Ichika prétexta une peau de patate un peu coriace pour se pencher sur son travail et masquer son embarras. Elle avait encore du mal à y croire, qu'elle ait pu apporter quelque chose à sa copine. Elle avait le sentiment que Kassandra était le pilier de leur couple et qu'elle avait construit la majeure partie de leur nid. Sans compter tous les changements qu'elle avait induits dans la vie d'Ichika.

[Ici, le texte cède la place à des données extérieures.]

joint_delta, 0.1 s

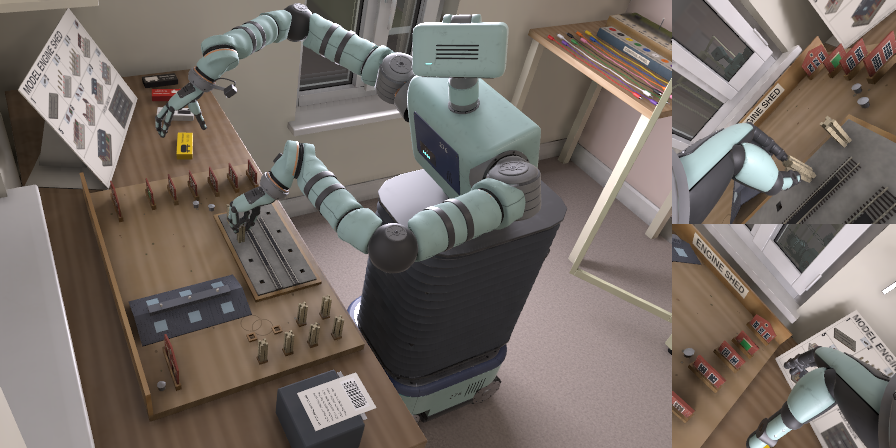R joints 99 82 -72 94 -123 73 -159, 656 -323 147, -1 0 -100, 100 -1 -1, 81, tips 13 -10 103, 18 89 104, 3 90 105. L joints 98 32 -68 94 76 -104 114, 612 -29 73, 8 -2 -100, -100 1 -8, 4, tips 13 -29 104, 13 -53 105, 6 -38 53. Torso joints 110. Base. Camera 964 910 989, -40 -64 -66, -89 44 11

— Votre fille est incroyable, M. Jordana. Je ne serai jamais à sa hauteur.
La main de Damian s'enroula autour de son épaule. Venant d'un étranger, ce geste aurait dû la crisper jusqu'aux os, mais la paume de Damian était chaude, douce, rassurante.
— Tu es bien plus précieuse que tu le penses, Ichika. Ma fille connaît ta valeur et tes forces.
Elle s'efforça à sourire, à y croire. Elle aurait aimé que sa conscience accepte les compliments sans rechigner. Mais sa conscience baignait encore dans trop de sang pour évoluer sans entraves.
— Où est Kass ?
— La dernière fois que je l'ai vue, elle était au salon avec Alba. Tu peux aller la voir, je vais mettre les patates à cuire. Merci pour ton aide.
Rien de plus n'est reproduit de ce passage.